Tell me: do you re-read? What books have you found to be immeasurably better upon re-read? Which have you found yourself disappointed in? What makes the difference to you?
Jen Robinson says
I've always been a re-reader. On the one hand, I have a poor memory, so sometimes I need to re-read an earlier book before reading a later book. But mostly, I re-read old favorites as comfort reads. These will tend to be books that I love because of character more than plot. Each re-read can make me love a book more. Of course there's a risk sometimes that the magic will be spoiled, that an old favorite won't hold up. This happened to me with the Famous Five books by Enid Blyton – as an adult I couldn't stomach the traditional gender role of Anne. But the books that I've read every few years throughout my life – those just keep getting better. (Pride and Prejudice, Gone-Away Lake, some D.E. Stevenson and Georgette Heyer novels, and several others).
admin says
I hadn't even thought about the reread being about one element of a book over another, like enjoying the characters over the plot. I totally get why it's a comfort thing, especially with that — you "know" that character and getting to visit them feels good.
Crystal Brunelle says
I have been a re-reader, but I don't re-read as often anymore. I feel like there are too many new books and I can't keep up. I do re-read once in a while though. The best re-read ever was the Harry Potter series all in one go. I read them as they were coming out with a lot of time in between. Reading them again in big gulps was amazing.

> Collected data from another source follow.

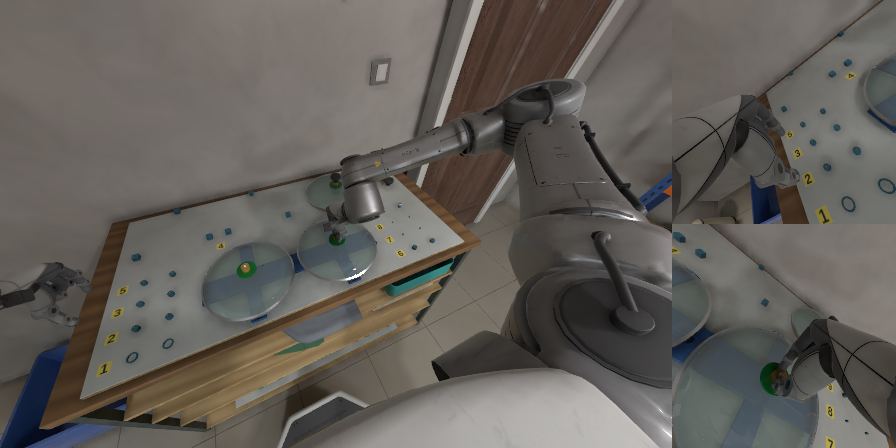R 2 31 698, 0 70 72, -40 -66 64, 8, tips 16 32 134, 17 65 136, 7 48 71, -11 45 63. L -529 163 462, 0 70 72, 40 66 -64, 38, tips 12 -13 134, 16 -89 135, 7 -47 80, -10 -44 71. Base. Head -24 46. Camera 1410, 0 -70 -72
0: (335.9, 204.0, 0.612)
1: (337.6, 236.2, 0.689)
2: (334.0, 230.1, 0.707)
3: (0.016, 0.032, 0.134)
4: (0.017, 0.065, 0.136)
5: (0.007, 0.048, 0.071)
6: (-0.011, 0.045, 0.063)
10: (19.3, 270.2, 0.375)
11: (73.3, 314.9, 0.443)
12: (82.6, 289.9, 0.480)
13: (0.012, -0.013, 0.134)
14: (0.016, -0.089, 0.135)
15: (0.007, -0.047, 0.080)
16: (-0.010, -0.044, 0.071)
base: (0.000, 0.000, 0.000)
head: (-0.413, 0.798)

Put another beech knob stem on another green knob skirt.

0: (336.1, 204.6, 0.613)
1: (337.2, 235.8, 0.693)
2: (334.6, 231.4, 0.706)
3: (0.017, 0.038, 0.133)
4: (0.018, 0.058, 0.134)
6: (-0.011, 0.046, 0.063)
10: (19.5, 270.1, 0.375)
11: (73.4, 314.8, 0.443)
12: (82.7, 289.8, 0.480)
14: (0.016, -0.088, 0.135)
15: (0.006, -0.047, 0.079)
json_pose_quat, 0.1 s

I have also re-read LOTR, the Narnia series, Little House, Little Women, Jane Austen's works, and To Kill a Mockingbird. Mostly it has been classics that I go back to from childhood. Sometimes I also re-read simply because I flew through a book so quickly & it was good so I want to make sure I didn't miss things like with Yaqui Delgado & Gabi.
Disappointments have been Little Women and Little House. Little Women because I loved Jo and when I was growing up I thought she was such a rebel, but she ultimately does conform for the most part. For the time, Alcott was a feminist, but to see Jo modifying herself is harder as an adult. Little House is also tough now that I have interacted with Debbie Reese and seen how damaging the white settler narrative can be. I much prefer Louise Erdrich's series now – The Birchbark House.

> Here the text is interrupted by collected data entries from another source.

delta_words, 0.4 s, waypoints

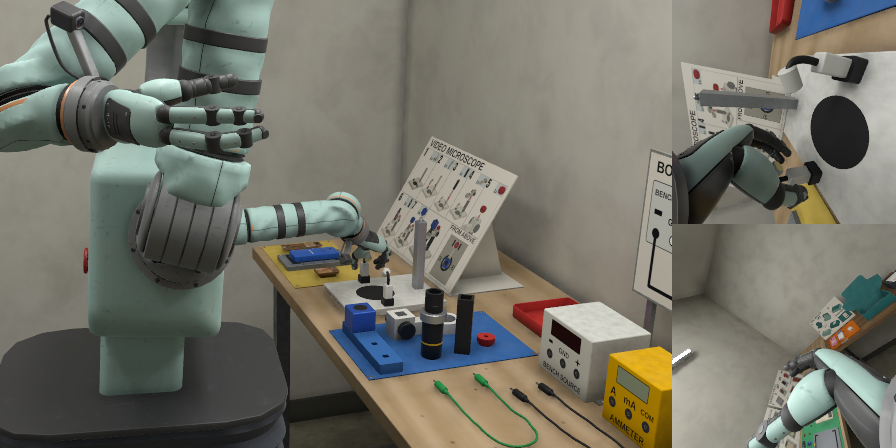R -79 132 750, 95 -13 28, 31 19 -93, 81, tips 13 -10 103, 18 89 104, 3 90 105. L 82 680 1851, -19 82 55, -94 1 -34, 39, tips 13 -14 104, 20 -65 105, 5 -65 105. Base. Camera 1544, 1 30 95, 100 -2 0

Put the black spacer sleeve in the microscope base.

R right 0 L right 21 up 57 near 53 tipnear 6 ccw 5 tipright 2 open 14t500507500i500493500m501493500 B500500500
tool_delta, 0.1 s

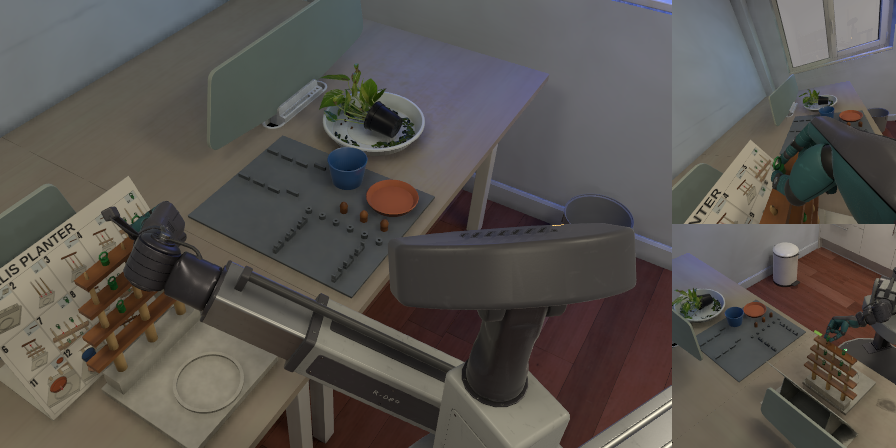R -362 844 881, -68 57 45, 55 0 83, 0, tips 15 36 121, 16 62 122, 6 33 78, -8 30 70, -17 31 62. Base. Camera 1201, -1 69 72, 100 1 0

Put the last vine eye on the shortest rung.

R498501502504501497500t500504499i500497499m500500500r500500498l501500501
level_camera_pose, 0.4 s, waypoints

I had some of the same issues with To Kill a Mockingbird, but I do want to read the next one because it appears that it delves into some of that notion of idolizing that happened before and looks into those murkier areas of racism.
admin says
It's really interesting to me how learning how others have read and taken a book — like you mention with Little House — impacts my reread or thinking on that particular book. I think in cases like that especially, when there are really painful stereotypes involved that, as a kid you aren't always paying attention to, it's hard to look away as an adult with the knowledge. And more, then you can use that knowledge to find better books. It's been years since I read the Little House books…I think maybe 5th grade was when I read them…but Erdrich proved strong to me in the book of hers I read and I can see how her work would be more palatable (that's not the word I want, but I think you get my drift!) to you as an adult with the knowledge you have.
I bought Go Set A Watchman but I don't know yet when/if I'll read it. I wanted to cancel my preorder after rereading TKAM, but I couldn't. So now I have it and have to make the argument with myself on the pros/cons of it.